Titus war ein Mann griechischer Abstammung. Er war durch den Dienst des Apostels Paulus zum Glauben gekommen und somit dessen geistliches Kind. Im Weiteren wurde er schon früh von Paulus auf eine Besprechung der Apostel und der Ältesten in Jerusalem mitgenommen (Gal 2,1). Man bezeichnet jene Zusammenkunft in Apostelgeschichte 15 oft als Apostelkonzil. Dort wurden wichtige Lehrfragen geklärt.

Später gab es ernste Schwierigkeiten in der Versammlung in Korinth. Da findet man im 2. Korinther-Brief, dass dieser Titus sich als ein äusserst wirksames Werkzeug erwies, um den Geschwistern in Korinth zu dienen. Weiter heisst es, dass der Apostel Paulus ihn mit einer – man könnte fast sagen – geringen Aufgabe betreute. Er musste nämlich den Armen in Jerusalem eine Hilfeleistung bringen, die die Geschwister in Mazedonien und anderen Teilen des Mittelmeergebietes gesammelt hatten. Schliesslich haben wir die grosse Aufgabe, die er in Kreta ausführte, als er diesen Brief bekam. Am Schluss der biblischen Mitteilungen über Titus (2. Tim 4,10) finden wir ihn in Dalmatien. Alle diese Stellen geben ein buntes Bild mit vielen Aufgaben, die dieser Mann, der ein Mitarbeiter, Freund und Vertrauter von Paulus war, zu erfüllen hatte.

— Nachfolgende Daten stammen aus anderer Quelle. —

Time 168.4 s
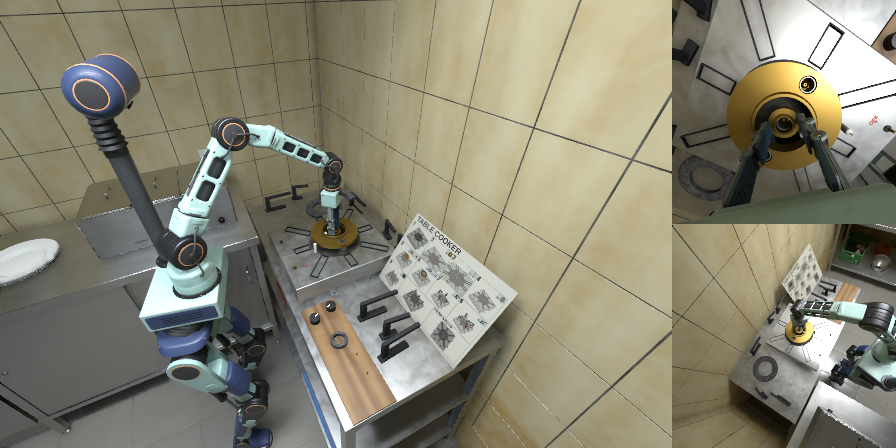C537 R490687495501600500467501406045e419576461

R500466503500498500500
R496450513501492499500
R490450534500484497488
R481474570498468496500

Inhaltsübersicht des Briefes

Kapitel 1

Der Apostel Paulus gibt Titus eine grosse Aufgabe. Er wird beauftragt, Älteste anzustellen und manches in Ordnung zu bringen. Im Verlauf des Briefes erfahren wir, dass auf Kreta vieles in Unordnung war. Die Bevölkerung dieser Insel bestand offensichtlich aus rebellischen, aufsässigen Menschen. Das zeigte sich auch in der Versammlung unter den Gläubigen. Es ist ja nicht so, dass mit der Bekehrung zum Heiland die ganze Vergangenheit mit einem Schlag ausgelöscht ist und man nun ein perfekter Christ geworden ist. Jene Menschen mussten noch eine ganze Menge lernen. Und wir?

Kapitel 2

Nachdem im ersten Kapitel der Schwerpunkt auf den Ältesten liegt, weitet der Apostel den Blick jetzt von Titus auf alle aus, d.h. es kommen verschiedene Personenkreise zur Sprache. Da werden alte Frauen und junge Frauen, alte Männer und junge Männer, aber auch Sklaven gesondert angesprochen. In diesem Kapitel geht es um das, was Titus den verschiedenen Gruppen von Gläubigen sagen soll.

Kapitel 3

Zum Schluss blickt der Apostel auf das zurück, was wir vor unserer Bekehrung waren. Er sagt uns, dass wir jetzt in eine ganz neue Stellung gekommen sind. Dieser Brief ist sehr komprimiert. Er bringt vieles, was man eigentlich im 1. Timotheus-Brief, jedoch in einer ganz anderen Form, bereits findet. Gerade deshalb ist der Titus-Brief von besonderem Interesse.

Schlüsselworte

In den meisten Briefen des Neuen Testaments stellt man fest, dass bestimmte Worte oder Gedanken besonders betont sind – sogenannte Schlüsselworte. Ein solches ist in unserem Brief z.B. das Wort «gesund». Der Apostel spricht von der «gesunden Lehre», von einem «gesunden Verhalten». Das bedeutet natürlich nicht körperlich gesund, sondern gesund im Glauben – ein äusserst wichtiger Punkt! Wenn wir uns selbst betrachten oder auf die Kirchengeschichte zurückblicken, erkennen wir immer wieder Krankheitserscheinungen. Deshalb ist es wichtig, dass wir neu und vertieft lernen, wie man ein gesundes Glaubensleben führen kann. Das ist die Lehre, die wir im Titus-Brief finden.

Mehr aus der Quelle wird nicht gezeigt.